Data Handling#

Module for various data handling helper functions.

This package provides helpers for:

  • Adding a unique identifier column to results dataframes to track samples across datasets and enable reliable merging.

  • Computing improvement metrics and running the evaluation pipeline with optional outlier handling.

  • Producing performance summaries tailored to PEP estimation tasks for evaluation and reporting.

  • Assessing and quantifying the relationship between reference PEP measurements and heart rate signals.

  • Generating descriptive statistics and diagnostic summaries for PEP values across datasets or cohorts.

  • Loading and filtering input data specific to a chosen algorithm or experimental setup.

  • Computing error metrics grouped by experimental factors and aggregating those error statistics for analysis.

  • Extracting PEP annotations or reference signals from dataset records for downstream processing.

  • Retrieving canonical reference datasets or records used for benchmarking and validation.

  • Merging metric outputs and reconciling per-sample results produced by multiple annotators into a unified view.

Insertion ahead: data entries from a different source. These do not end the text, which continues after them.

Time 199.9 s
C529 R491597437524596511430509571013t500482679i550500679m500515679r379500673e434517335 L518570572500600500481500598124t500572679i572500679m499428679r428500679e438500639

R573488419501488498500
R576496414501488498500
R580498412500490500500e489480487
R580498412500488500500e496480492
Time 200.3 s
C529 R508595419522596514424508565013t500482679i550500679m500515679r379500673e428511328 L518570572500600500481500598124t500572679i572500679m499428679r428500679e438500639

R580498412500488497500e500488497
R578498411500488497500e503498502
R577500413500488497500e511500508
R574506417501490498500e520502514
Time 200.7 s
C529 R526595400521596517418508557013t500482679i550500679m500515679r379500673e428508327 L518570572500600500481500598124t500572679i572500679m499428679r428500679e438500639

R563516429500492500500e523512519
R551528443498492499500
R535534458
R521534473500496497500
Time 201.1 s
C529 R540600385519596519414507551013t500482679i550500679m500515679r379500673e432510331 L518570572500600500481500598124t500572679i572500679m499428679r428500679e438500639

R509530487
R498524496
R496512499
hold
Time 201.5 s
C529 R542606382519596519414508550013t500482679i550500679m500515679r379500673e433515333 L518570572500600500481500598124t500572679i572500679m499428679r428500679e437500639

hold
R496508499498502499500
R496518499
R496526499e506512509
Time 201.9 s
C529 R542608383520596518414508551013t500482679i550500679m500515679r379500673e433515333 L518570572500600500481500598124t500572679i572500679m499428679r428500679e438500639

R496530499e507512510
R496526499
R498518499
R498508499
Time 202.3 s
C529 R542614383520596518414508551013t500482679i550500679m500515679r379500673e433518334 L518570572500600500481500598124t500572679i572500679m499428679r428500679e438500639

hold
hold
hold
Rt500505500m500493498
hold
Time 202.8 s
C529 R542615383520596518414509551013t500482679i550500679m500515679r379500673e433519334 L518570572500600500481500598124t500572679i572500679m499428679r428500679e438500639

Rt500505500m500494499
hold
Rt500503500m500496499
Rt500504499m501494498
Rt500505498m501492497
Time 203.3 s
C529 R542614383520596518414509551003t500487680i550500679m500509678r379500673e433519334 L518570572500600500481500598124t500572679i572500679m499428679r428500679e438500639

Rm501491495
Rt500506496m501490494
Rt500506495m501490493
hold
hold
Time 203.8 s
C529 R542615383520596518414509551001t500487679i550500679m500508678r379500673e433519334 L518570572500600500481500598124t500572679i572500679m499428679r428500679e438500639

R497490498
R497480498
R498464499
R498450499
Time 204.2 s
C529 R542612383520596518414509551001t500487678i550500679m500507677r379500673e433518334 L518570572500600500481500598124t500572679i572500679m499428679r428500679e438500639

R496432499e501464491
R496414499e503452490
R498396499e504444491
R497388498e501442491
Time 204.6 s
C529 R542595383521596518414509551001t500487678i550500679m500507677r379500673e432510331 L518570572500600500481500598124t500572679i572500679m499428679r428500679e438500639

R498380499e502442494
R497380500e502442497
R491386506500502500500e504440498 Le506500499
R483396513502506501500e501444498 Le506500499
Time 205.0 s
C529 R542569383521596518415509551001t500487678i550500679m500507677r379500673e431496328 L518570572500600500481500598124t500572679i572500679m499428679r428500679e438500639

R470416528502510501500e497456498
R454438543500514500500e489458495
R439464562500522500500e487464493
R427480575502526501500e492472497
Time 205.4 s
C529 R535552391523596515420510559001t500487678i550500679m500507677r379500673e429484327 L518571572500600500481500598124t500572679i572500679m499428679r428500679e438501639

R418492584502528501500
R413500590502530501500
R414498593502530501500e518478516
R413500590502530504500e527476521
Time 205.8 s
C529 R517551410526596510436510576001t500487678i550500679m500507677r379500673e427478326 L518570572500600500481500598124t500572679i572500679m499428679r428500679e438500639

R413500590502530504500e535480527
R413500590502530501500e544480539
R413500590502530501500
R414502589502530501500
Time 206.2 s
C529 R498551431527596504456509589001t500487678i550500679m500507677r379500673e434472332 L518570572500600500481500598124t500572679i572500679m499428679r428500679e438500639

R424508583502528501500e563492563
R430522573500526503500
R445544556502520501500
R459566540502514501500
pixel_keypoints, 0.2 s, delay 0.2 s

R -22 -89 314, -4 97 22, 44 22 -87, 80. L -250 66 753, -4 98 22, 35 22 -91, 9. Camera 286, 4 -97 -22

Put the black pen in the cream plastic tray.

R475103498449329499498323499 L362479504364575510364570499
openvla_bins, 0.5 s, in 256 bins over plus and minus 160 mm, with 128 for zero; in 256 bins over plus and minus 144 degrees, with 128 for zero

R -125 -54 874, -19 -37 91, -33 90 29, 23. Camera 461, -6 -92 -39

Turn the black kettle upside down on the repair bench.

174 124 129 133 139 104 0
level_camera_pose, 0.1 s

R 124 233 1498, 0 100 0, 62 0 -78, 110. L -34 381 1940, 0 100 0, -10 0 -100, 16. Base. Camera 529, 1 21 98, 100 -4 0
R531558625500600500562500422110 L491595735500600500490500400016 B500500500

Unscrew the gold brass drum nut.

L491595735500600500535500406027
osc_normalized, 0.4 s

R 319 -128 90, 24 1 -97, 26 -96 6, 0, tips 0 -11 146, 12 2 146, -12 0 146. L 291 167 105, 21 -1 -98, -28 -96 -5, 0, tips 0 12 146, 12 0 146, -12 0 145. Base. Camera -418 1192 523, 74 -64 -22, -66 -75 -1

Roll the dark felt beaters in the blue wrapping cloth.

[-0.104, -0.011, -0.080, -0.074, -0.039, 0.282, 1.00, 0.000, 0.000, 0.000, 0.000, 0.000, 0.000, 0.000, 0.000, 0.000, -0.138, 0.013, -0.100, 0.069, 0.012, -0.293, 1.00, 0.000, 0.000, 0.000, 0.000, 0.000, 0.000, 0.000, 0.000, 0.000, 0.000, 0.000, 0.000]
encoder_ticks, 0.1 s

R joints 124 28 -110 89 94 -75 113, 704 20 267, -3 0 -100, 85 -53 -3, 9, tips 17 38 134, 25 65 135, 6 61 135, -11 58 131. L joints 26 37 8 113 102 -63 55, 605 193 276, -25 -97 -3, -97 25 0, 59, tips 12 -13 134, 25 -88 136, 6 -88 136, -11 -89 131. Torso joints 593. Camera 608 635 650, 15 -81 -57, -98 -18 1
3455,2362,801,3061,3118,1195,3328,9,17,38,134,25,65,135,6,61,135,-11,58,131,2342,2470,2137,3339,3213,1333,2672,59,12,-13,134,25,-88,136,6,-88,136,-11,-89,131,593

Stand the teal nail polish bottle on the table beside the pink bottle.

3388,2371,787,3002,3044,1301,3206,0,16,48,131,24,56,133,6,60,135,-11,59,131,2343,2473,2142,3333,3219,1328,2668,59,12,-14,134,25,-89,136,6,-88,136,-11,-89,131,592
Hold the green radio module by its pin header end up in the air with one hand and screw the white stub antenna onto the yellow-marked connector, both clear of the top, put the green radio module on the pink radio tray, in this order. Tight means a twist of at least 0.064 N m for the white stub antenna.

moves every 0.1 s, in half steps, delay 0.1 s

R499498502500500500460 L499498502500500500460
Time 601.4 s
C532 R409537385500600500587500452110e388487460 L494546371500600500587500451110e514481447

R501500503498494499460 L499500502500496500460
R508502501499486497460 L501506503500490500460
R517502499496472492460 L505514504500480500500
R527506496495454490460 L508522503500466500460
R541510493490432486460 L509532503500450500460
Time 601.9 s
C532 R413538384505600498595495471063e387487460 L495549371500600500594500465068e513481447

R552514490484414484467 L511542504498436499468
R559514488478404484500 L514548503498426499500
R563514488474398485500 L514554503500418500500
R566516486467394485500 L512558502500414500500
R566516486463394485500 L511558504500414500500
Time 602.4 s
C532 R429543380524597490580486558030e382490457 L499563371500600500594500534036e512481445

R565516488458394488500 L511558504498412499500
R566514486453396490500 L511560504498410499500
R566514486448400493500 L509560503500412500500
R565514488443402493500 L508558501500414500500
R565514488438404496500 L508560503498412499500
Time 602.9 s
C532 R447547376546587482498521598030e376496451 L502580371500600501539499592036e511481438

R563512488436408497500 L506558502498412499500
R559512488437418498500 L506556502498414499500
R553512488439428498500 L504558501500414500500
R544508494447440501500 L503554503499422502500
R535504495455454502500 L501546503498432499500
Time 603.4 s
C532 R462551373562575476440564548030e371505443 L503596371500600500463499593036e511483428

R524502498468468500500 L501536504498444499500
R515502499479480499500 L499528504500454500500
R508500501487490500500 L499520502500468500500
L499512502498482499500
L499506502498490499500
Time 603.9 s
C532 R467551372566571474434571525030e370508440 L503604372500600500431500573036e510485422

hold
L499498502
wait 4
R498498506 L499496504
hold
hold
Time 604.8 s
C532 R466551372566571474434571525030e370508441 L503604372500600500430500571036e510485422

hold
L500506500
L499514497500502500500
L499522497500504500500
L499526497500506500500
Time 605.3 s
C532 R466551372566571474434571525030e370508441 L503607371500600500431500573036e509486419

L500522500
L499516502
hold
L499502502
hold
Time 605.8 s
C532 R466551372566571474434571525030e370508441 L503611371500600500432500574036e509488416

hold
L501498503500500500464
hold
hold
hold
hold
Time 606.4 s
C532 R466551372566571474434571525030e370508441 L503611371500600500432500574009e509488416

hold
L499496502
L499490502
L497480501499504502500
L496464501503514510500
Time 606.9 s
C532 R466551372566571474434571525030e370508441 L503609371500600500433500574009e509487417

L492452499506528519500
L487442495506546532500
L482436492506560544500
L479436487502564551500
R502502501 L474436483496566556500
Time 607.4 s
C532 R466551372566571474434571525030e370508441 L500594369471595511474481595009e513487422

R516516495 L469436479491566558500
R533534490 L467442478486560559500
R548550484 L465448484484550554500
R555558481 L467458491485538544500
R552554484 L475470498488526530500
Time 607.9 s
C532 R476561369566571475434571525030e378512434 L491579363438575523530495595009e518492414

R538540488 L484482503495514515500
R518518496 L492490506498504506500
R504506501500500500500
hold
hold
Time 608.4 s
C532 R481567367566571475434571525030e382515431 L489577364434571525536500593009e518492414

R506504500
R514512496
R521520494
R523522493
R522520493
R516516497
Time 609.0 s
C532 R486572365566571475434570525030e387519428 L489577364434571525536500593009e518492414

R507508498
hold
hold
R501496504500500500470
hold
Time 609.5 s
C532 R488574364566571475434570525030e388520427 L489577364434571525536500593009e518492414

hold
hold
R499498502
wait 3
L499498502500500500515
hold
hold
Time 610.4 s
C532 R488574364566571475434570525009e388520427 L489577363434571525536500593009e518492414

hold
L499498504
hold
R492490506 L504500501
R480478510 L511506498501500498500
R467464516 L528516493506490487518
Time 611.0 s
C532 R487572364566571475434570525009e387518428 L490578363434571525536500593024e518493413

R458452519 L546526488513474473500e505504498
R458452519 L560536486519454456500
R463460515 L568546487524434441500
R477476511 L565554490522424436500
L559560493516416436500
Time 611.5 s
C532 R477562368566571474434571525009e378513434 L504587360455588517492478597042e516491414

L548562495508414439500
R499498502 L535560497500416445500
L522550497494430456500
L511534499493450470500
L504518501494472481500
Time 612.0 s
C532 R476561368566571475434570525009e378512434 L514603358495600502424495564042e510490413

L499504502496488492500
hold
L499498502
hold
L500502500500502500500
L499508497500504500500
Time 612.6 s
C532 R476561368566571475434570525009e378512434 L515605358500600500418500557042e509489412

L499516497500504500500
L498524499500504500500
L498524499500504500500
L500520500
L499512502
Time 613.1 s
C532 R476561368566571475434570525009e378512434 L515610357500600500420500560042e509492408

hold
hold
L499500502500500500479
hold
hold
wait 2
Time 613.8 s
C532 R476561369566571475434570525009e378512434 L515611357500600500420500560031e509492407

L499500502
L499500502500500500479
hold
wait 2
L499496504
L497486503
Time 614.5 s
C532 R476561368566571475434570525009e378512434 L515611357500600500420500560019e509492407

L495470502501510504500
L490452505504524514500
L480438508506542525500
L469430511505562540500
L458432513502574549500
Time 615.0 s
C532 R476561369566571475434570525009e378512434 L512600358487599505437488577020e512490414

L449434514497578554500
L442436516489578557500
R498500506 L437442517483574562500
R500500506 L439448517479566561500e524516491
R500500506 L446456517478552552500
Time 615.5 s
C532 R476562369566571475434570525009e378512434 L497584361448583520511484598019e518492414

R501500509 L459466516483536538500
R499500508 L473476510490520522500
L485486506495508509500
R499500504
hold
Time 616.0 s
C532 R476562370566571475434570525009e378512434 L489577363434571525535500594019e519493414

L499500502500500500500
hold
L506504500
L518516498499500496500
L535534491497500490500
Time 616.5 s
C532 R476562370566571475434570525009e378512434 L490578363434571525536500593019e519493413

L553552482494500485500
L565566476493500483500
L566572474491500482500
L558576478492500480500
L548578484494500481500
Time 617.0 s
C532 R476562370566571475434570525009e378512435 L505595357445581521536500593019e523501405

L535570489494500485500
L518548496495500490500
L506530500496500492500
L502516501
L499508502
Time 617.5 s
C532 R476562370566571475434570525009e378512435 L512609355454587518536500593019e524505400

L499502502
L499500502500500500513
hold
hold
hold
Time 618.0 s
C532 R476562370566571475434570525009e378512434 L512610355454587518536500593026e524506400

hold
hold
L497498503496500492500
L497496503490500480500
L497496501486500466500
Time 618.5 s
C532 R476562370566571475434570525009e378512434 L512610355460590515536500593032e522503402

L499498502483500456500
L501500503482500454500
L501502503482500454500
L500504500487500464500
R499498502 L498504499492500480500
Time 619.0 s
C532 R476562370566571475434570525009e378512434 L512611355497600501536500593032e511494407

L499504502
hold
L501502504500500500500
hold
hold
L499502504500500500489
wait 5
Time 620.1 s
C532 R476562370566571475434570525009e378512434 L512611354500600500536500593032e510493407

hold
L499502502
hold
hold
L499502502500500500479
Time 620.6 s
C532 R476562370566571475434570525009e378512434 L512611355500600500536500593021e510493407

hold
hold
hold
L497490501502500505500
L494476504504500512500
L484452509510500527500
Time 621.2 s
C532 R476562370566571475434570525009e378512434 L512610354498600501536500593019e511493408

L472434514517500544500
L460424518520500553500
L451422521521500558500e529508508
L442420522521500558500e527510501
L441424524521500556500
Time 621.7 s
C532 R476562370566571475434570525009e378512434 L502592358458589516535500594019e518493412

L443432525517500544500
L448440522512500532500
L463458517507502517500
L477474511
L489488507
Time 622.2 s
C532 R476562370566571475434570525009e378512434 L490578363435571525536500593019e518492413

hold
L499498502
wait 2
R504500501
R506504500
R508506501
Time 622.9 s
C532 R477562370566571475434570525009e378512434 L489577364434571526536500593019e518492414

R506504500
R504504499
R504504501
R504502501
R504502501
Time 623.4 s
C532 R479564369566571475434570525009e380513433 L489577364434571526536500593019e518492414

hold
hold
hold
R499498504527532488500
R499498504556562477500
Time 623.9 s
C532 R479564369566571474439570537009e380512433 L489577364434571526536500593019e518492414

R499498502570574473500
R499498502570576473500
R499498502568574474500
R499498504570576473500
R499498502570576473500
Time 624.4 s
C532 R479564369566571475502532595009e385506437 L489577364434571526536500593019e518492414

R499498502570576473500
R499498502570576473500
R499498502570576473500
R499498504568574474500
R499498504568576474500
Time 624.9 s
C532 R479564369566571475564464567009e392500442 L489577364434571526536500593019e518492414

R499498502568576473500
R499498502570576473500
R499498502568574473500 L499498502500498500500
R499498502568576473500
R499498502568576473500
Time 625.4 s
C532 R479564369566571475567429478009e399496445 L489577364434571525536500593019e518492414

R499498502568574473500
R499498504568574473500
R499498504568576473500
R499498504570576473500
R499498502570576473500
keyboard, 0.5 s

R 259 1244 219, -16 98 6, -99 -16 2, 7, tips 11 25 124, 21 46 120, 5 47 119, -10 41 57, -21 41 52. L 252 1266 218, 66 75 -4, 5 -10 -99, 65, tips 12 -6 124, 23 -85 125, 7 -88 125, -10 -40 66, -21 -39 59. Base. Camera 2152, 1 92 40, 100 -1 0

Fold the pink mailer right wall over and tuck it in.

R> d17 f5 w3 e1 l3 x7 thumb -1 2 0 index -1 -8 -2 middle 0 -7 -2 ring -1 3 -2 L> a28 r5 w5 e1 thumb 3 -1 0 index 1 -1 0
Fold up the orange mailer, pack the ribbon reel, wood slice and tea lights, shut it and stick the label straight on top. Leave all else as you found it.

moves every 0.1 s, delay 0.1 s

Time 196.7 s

  • Converting series of RR intervals into instantaneous heart rate values.

  • Exposing miscellaneous low-level utility helpers used across the data handling code.

Core helpers#

add_unique_id_to_results_dataframe(data[, ...])

Add a unique ID to the results dataframe.

compute_improvement_outlier_correction(data, ...)

Compute the percentage of samples which improved, deteriorated, or remained unchanged after outlier correction.

compute_improvement_pipeline(data, pipelines)

Compute the percentage of samples which showed sign changes in the error metric between two pipelines.

compute_pep_performance_metrics(...[, ...])

Compute the performance metrics for the PEP values.

correlation_reference_pep_heart_rate(data[, ...])

Compute the correlation between the reference PEP values and the heart rate.

describe_pep_values(data[, group_cols, metrics])

Compute the descriptive statistics for the PEP values using the pandas.DataFrame.describe method.

get_data_for_algo(results_per_sample, algo_combi)

Extract the data for a specific algorithm combination from the results-per-sample dataframe.

get_error_by_group(results_per_sample[, ...])

Compute mean and standard deviation of the error metric by group.

get_pep_for_algo(results_per_sample, algo_combi)

Extract the PEP values for a specific algorithm combination from the results-per-sample dataframe.

get_reference_data(results_per_sample)

Extract the reference data from the results-per-sample dataframe.

get_reference_pep(results_per_sample)

Extract the reference PEP values from the results-per-sample dataframe.

merge_result_metrics_from_multiple_annotators(results)

Merge result metrics from multiple annotators into a single dataframe.

merge_results_per_sample_from_different_annotators(results)

Merge results-per-sample dataframes from different annotators into a single dataframe.

rr_interval_to_heart_rate(data)

Convert RR intervals in milliseconds to heart rate in beats per minute.

Utilities#

Utility functions for data handling.

This module provides utility functions for handling data from the EmpkinsDataset and GuardianDataset. The functions include reindexing and renaming of the data according to specific mappings for conditions and phases. The reindexing can be performed either before or after the data has been renamed, depending on the user’s needs.

reindex_empkins(data[, after_rename])

Reindex data from the EmpkinsDataset.

rename_empkins(data)

Rename the data from the EmpkinsDataset.